Once I started using positive parenting skills I really noticed a change in my son. His body language changed. He cuddled up to me more on the sofa. I was noticing all these changes when one day he asked “Mummy will you talk to me in that nice parenting voice?”.
This was a wake up call. I didn’t realise that I had been talking to him in a not nice voice.
Although I felt sad about my lack of awareness I was grateful to learn how he felt. It encouraged me to keep on going with the skills I had learned.
One of the ways we did this was to make a “good book”. It was a special notebook. We wrote down the good things both our children had done and why they were good (using descriptive praise). This habit reminded us and them about their progress. It acknowledged the effort they put into doing the right thing. Making a good book is a really powerful thing to do. You can write in it daily or weekly to get in the habit of acknowledging your children. Many families I know have done this and report that it has a really positive effect on their families.

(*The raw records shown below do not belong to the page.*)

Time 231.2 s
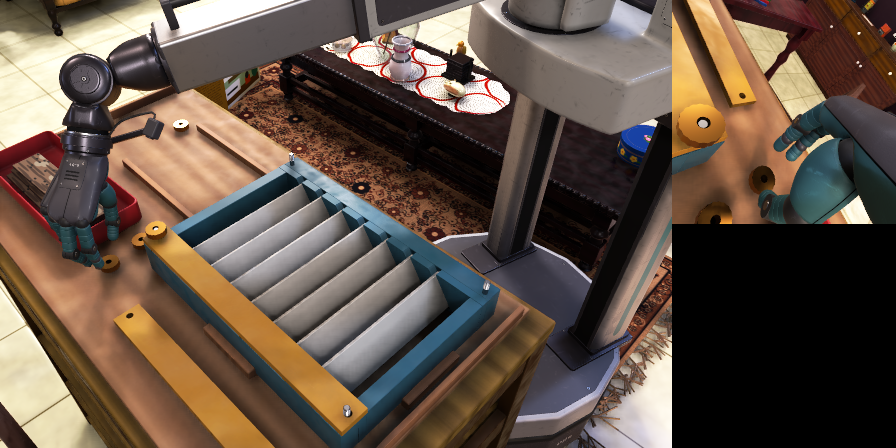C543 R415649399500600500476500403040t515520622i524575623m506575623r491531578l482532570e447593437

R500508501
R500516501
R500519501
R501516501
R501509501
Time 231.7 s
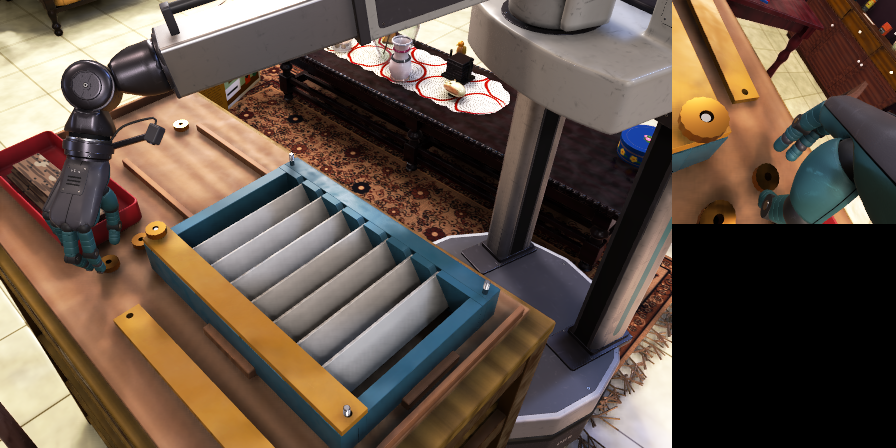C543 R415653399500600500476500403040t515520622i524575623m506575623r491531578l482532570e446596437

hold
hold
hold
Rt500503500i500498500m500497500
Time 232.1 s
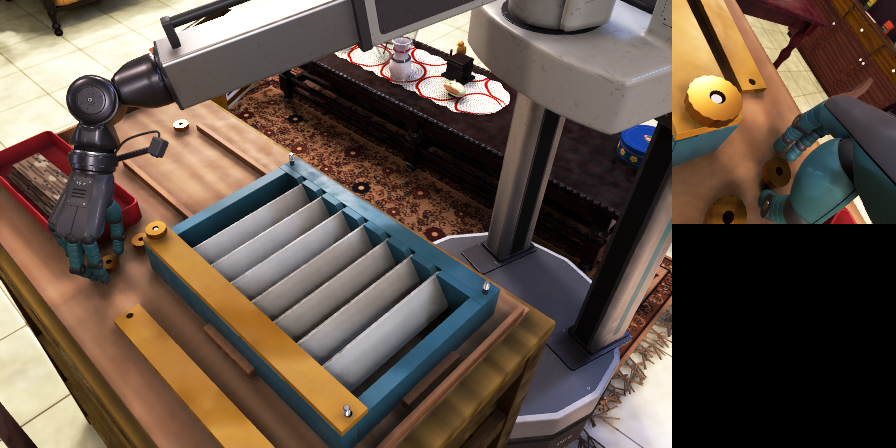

Neither of the children could actually read the comments we wrote so we drew pictures. One of my favourites is the picture of the kind teddy. If you look you can see it in the top right hand side of the picture below. The kindy teacher would give the kind teddy to people who did kind things for others. So my son would also ask if he could have a look at the kind teddy picture.
Our good book is something I still look at now and then. It was meant to be for the children but in a way it has become a treasure for me. It brings back those seemingly small details of family life that you can’t possibly hold in your head and makes you glad to have had that special time together.